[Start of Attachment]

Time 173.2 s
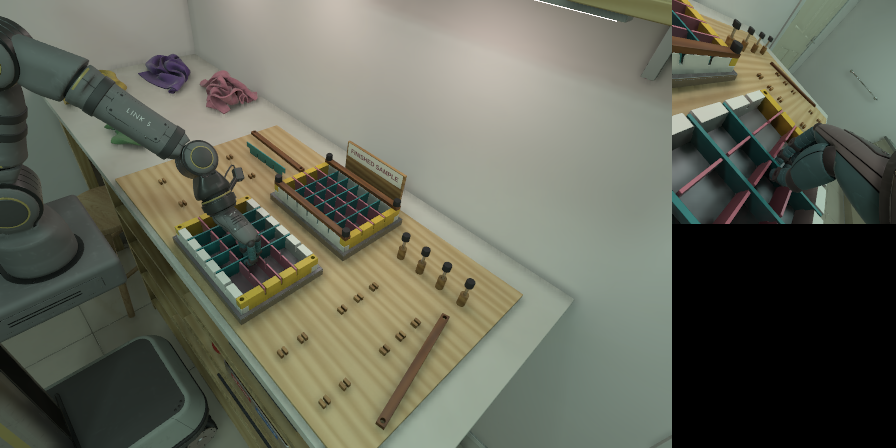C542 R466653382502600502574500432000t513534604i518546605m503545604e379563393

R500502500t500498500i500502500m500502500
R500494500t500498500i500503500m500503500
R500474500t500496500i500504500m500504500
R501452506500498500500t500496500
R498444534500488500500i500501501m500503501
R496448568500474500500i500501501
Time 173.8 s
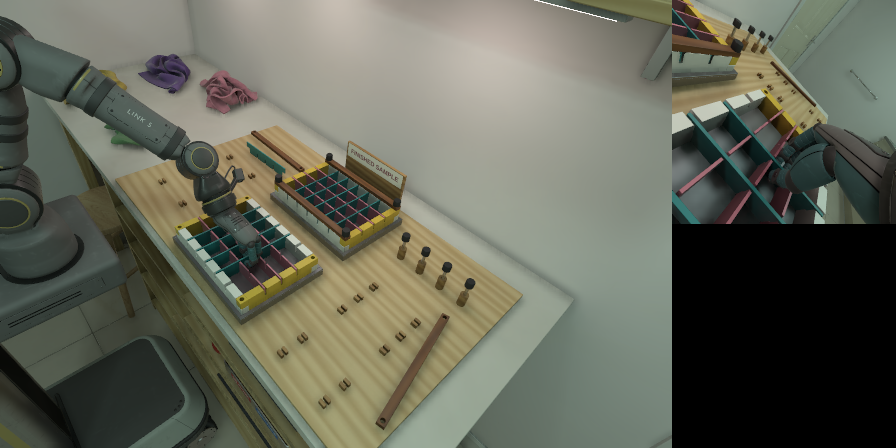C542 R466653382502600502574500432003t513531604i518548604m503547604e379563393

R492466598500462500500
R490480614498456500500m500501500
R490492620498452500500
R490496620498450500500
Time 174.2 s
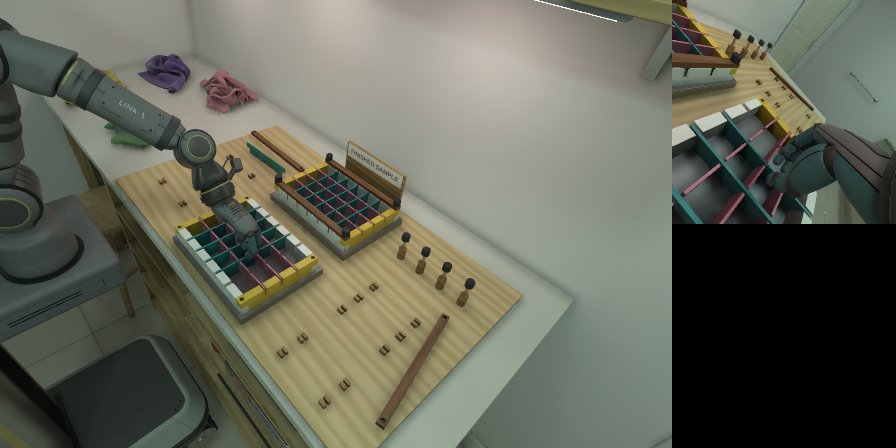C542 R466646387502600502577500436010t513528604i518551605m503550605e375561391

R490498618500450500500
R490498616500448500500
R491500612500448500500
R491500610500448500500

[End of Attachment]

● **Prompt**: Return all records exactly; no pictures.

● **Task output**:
Time 173.2 s
C542 R466653382502600502574500432000t513534604i518546605m503545604e379563393

R500502500t500498500i500502500m500502500
R500494500t500498500i500503500m500503500
R500474500t500496500i500504500m500504500
R501452506500498500500t500496500
R498444534500488500500i500501501m500503501
R496448568500474500500i500501501
Time 173.8 s
C542 R466653382502600502574500432003t513531604i518548604m503547604e379563393

R492466598500462500500
R490480614498456500500m500501500
R490492620498452500500
R490496620498450500500
Time 174.2 s
C542 R466646387502600502577500436010t513528604i518551605m503550605e375561391

R490498618500450500500
R490498616500448500500
R491500612500448500500
R491500610500448500500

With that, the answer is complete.